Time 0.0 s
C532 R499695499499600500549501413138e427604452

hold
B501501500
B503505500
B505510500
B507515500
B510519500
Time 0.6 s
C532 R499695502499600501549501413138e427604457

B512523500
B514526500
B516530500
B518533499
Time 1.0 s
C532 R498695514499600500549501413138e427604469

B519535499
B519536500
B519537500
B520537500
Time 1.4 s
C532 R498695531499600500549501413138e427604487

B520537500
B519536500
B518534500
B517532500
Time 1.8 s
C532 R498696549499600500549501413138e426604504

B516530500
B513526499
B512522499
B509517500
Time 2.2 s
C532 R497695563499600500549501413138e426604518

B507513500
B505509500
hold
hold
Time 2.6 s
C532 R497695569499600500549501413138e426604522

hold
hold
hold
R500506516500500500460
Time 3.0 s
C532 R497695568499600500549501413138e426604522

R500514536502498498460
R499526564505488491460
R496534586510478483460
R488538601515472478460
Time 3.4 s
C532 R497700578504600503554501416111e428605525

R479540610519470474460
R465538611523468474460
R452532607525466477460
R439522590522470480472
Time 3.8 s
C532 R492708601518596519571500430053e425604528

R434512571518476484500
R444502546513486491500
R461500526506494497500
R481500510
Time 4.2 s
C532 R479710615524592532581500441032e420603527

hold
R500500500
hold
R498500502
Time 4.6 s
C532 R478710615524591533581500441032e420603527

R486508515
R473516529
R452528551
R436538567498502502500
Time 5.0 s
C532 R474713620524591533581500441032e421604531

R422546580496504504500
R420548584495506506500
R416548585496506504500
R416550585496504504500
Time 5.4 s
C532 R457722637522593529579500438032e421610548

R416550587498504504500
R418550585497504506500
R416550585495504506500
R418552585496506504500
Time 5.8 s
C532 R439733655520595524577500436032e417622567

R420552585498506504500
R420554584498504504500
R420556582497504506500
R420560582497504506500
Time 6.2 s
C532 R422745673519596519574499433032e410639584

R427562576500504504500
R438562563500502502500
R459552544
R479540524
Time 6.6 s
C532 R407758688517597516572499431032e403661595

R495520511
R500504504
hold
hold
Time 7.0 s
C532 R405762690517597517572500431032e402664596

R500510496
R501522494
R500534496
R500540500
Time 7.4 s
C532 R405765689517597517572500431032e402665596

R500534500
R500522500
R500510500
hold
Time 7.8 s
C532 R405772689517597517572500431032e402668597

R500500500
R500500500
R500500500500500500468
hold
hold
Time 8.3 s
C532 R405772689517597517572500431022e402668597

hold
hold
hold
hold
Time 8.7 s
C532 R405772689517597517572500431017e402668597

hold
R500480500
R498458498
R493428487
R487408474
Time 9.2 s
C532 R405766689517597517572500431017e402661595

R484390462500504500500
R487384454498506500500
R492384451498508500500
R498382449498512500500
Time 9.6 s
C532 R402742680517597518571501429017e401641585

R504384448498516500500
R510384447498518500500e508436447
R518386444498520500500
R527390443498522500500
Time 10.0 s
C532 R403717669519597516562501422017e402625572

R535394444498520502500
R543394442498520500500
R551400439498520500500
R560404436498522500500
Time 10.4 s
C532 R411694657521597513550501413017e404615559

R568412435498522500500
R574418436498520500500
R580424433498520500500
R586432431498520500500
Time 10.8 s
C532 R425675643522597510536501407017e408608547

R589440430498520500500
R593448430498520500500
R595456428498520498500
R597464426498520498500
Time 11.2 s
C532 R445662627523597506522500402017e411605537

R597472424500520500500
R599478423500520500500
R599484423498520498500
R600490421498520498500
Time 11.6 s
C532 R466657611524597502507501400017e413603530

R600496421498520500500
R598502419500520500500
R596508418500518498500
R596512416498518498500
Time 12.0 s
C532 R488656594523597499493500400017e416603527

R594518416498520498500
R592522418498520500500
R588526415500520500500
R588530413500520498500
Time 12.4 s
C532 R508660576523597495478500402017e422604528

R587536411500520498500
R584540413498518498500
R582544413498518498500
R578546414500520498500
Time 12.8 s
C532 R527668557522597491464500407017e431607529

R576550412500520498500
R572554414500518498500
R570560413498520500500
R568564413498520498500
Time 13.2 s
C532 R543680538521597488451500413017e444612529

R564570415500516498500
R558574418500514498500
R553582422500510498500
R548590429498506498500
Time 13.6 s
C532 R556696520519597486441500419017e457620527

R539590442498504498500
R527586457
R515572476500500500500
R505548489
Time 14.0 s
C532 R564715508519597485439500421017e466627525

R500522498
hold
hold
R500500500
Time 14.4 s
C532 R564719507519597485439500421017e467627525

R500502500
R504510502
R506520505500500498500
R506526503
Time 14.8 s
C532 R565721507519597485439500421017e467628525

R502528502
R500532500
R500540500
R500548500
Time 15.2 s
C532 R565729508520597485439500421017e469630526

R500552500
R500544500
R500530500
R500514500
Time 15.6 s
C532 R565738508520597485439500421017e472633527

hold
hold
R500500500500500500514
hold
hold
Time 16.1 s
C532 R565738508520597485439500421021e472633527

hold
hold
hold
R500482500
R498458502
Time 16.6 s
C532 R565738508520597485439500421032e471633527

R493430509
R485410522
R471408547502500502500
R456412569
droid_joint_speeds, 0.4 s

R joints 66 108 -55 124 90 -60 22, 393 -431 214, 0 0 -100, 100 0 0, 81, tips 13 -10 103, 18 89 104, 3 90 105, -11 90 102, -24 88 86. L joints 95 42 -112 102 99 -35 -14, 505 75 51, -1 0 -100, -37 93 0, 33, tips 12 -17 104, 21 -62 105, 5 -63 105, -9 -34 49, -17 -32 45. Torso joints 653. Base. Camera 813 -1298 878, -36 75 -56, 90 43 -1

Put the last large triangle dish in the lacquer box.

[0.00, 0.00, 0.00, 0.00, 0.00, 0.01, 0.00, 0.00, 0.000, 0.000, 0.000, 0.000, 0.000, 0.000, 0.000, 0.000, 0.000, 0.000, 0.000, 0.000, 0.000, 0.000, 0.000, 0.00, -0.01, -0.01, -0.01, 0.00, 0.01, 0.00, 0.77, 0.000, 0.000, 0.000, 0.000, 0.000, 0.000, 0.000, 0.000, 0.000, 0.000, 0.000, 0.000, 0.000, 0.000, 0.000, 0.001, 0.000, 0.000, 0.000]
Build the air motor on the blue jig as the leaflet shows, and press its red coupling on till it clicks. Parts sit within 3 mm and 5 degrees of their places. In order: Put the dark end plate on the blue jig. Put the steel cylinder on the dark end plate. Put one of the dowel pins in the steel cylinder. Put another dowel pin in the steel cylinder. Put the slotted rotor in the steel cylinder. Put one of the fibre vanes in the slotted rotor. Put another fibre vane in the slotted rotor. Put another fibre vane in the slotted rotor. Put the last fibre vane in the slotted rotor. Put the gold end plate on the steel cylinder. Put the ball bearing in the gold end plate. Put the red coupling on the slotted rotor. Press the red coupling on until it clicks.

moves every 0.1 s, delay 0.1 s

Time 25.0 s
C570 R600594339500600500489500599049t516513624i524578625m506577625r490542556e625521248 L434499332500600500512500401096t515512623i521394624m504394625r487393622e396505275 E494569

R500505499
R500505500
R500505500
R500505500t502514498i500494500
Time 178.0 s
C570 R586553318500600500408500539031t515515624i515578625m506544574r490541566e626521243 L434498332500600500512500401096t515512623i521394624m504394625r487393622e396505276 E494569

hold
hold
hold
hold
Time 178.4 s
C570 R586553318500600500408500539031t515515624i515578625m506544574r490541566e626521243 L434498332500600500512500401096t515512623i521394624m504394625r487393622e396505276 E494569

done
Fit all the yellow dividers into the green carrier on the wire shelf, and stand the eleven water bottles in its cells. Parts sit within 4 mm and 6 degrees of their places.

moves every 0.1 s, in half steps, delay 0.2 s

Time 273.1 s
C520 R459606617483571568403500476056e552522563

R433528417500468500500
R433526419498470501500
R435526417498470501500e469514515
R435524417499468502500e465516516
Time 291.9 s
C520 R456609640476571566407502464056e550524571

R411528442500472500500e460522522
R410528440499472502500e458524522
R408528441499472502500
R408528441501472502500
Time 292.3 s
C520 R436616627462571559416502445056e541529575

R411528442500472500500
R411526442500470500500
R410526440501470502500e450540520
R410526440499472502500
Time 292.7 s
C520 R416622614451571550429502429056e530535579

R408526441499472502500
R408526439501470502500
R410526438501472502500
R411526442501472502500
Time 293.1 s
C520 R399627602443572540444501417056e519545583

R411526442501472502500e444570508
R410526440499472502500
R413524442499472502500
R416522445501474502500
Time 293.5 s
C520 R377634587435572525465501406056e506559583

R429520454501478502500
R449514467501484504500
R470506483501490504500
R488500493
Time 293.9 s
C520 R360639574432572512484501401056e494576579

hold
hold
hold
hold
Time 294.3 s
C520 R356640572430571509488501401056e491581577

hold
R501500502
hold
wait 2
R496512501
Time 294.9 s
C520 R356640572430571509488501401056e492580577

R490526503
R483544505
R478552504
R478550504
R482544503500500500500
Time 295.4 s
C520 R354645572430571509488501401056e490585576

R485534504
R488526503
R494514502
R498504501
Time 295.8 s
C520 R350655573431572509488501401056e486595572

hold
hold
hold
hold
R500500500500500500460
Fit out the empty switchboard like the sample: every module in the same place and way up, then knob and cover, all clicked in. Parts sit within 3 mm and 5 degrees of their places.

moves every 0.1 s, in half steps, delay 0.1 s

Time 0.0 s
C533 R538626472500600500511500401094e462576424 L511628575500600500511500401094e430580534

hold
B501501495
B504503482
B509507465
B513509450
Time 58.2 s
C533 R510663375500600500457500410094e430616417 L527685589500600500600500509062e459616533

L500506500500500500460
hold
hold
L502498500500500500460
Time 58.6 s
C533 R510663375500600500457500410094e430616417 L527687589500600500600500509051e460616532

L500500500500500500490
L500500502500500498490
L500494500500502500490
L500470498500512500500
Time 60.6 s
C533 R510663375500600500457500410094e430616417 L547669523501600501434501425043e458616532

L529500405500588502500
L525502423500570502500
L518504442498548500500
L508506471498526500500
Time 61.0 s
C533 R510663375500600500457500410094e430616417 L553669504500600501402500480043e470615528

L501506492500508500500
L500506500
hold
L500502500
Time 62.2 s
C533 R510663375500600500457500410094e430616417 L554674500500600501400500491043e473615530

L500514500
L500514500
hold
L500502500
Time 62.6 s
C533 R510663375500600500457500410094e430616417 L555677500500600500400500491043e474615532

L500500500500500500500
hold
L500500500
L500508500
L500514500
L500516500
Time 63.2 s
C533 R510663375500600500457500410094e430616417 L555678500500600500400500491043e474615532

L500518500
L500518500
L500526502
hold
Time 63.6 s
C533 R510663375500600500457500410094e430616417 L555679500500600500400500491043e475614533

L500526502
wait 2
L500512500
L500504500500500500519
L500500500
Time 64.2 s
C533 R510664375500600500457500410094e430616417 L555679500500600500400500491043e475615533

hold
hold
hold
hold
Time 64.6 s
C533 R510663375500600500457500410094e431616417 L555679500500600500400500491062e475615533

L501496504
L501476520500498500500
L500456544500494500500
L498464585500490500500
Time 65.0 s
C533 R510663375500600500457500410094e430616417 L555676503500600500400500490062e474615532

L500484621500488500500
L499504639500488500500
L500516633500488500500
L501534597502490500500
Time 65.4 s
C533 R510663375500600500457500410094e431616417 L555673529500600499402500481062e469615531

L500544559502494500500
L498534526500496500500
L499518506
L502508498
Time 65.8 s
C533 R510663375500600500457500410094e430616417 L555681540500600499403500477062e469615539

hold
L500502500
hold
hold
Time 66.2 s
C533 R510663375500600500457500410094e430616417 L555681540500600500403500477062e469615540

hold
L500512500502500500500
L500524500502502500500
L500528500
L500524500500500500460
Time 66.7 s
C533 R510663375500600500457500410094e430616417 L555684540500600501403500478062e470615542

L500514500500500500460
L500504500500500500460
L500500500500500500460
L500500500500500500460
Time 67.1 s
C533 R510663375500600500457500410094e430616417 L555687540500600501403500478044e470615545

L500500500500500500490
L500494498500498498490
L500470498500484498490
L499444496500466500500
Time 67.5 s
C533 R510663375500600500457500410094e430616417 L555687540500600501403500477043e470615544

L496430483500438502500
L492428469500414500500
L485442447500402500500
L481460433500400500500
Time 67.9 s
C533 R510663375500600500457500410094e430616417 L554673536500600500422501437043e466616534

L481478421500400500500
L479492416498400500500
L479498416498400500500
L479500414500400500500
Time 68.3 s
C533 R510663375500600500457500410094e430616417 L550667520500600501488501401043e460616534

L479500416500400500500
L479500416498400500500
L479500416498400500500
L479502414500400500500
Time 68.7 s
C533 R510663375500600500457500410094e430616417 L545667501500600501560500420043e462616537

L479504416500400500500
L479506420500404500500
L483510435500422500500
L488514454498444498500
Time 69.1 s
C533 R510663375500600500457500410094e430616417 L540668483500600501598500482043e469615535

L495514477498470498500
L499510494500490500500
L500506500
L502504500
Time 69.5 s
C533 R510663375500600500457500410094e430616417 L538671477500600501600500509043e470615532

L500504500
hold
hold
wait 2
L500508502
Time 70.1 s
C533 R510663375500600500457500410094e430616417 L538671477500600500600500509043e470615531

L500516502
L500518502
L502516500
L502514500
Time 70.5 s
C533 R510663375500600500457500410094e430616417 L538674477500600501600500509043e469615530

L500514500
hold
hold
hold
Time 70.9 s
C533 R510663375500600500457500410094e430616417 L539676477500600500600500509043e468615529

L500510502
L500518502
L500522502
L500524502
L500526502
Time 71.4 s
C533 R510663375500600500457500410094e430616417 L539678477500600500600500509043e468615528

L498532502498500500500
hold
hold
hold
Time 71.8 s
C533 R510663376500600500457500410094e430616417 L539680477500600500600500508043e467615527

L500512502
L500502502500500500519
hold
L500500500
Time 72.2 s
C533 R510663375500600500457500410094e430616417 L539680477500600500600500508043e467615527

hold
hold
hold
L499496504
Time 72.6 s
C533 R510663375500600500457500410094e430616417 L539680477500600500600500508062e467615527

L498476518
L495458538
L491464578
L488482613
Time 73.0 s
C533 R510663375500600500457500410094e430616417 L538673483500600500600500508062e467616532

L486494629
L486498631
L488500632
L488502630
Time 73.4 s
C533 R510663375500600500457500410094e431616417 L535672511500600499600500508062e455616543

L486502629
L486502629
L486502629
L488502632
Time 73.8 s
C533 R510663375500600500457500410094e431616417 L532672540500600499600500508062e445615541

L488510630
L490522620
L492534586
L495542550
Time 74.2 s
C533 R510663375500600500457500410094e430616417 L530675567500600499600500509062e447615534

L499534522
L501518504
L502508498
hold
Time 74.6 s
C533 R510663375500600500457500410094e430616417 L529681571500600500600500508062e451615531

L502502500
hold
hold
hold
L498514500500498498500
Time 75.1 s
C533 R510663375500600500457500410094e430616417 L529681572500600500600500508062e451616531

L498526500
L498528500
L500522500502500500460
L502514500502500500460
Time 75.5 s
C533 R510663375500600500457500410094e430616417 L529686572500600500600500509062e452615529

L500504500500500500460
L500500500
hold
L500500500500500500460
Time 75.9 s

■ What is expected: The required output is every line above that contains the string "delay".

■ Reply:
moves every 0.1 s, delay 0.1 s
moves every 0.1 s, in half steps, delay 0.2 s
moves every 0.1 s, in half steps, delay 0.1 s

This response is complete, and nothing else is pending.